Self-preservation is the quintessential life instinct. In human beings, it can manifest itself in any number of creative ways: Lying, cheating, stealing and—more common still—saying all the right things even when you know you’re probably doomed.
So it came as no surprise when, during an interview with ESPN’s Ryan Ruocco and Stephen A. Smith, Woodson sounded downright effusive in his praise for the move. (Via ESPN New York’s Ian Begley.)
I have a great deal of respect for Phil and what he's done over his coaching and his playing days in our league. He's been extremely successful. And if the Knicks are entertaining that, the guy's got a great basketball mind for the game.
Yeah, it really isn’t, though. Not when your team—a team that won 54 games a year ago, remember—is fighting for its playoff life in one of the weakest conferences in the history of North American sports.

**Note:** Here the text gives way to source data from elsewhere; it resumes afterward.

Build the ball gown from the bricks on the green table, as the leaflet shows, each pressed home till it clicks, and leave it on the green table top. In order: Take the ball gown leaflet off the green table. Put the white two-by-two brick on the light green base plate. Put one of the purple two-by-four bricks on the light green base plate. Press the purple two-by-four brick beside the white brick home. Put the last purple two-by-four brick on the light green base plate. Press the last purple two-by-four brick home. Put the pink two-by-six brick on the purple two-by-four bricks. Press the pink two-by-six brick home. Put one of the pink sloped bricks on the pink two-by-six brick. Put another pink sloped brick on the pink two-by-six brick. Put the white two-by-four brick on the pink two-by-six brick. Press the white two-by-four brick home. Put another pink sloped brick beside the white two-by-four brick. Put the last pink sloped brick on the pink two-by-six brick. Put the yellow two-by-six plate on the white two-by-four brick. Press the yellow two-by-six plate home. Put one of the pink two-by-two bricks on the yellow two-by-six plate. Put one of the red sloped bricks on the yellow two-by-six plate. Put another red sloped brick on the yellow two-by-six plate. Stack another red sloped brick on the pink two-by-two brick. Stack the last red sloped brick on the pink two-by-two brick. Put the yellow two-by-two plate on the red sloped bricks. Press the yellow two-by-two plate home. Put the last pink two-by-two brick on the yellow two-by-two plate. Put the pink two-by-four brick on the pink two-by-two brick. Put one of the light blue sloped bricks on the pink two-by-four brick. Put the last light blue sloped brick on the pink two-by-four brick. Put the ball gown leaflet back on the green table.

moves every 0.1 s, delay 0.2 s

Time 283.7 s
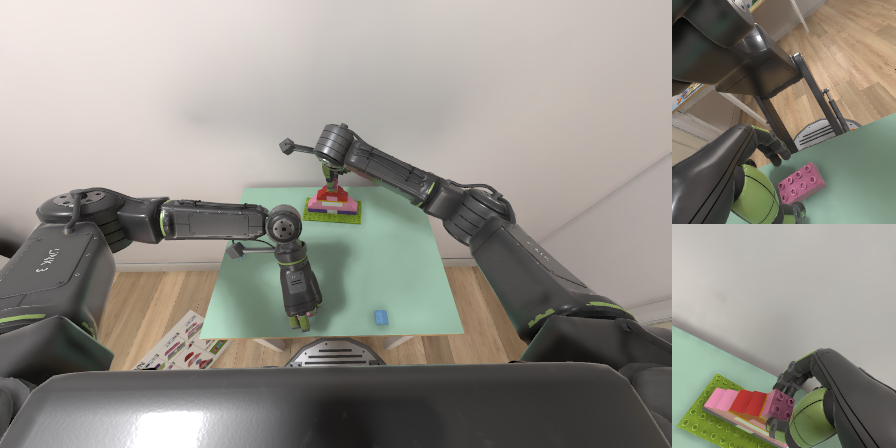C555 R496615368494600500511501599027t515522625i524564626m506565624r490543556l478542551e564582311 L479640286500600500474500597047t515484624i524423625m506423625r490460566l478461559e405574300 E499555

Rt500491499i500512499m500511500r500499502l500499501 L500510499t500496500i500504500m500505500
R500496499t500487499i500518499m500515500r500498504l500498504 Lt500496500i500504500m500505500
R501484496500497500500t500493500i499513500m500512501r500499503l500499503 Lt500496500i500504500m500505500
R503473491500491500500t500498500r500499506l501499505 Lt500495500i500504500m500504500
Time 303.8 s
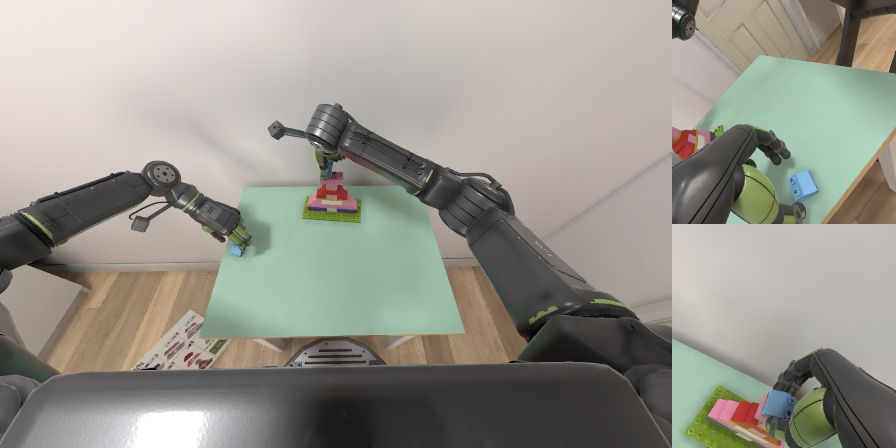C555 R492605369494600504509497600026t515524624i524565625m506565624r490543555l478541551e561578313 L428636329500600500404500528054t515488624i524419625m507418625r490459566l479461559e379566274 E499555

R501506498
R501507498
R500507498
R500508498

The focus now turns to whether it will be Jackson himself who ends up giving Woodson the axe, or whether the Zen Master will wait until the season is over before burrowing headlong into the considerable mess that is the franchise’s future.
If that time comes, if and when that time comes, I would just love the chance to sit with him and talk basketball...This is 30 years I've spent in this league, so that's what we'll do. But until that happens, my focus is strictly on trying to get this team in the playoffs.

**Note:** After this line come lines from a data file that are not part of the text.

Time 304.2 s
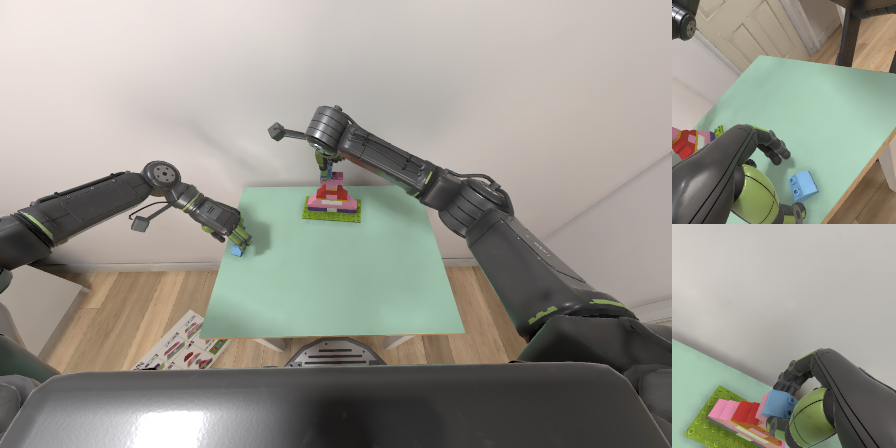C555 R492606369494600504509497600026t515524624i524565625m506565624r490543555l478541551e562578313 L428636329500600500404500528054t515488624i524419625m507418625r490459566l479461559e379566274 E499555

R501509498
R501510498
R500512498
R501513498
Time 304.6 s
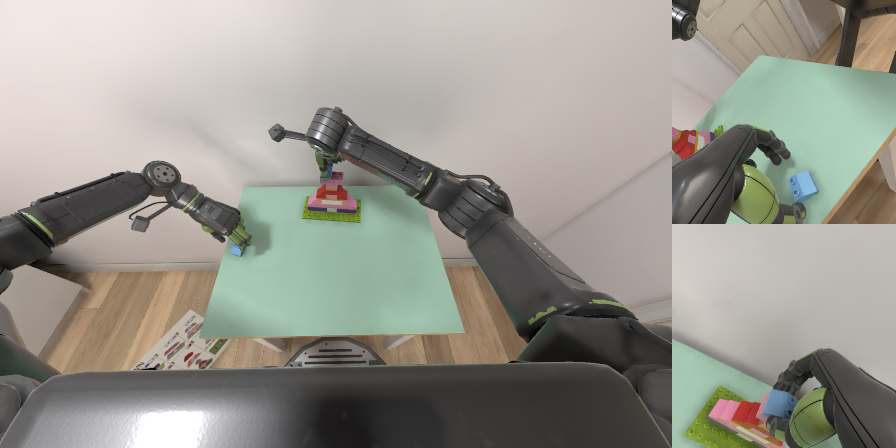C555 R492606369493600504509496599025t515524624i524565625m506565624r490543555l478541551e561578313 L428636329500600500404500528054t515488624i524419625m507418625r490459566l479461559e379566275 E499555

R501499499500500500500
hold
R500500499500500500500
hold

Translation: “I just want one chance to tell my side of the story. After all, I wasn’t the one who shopped for the groceries. I’m just paid to cook the—OK, now why are you reaching for that red button. Do you really want to do that, Phil? Let’s just talk about this a little mo—.”
Not everyone sees the Jackson hire as a game-changing boon, however. Take Posting & Toasting’s Seth Rosenthal, who, in an impassioned column penned on Monday, lambasted New York’s steadfast insistence on quick-fix solutions and big-name Band-Aids.
If I may: The Knicks are in a desert. The Knicks have a bottle of water. They dump the water in the sand because f--k the water. They become thirsty. Luckily, there is an oasis with more water. But f--k the water. The Knicks insist on having champagne airlifted in from thousands of miles away even though champagne is extremely expensive and might not last the trip intact and might make them drunk and disoriented and doesn't necessarily even quench thirst...Any other team drinks water when it's thirsty.
Whatever comes of Jackson’s tenure, Mike Woodson is most certainly a dead coach walking. As such, the course the Knicks chart for themselves from here on forward won’t be hinted at by whether Jackson lets him go, but the manner in which he does it.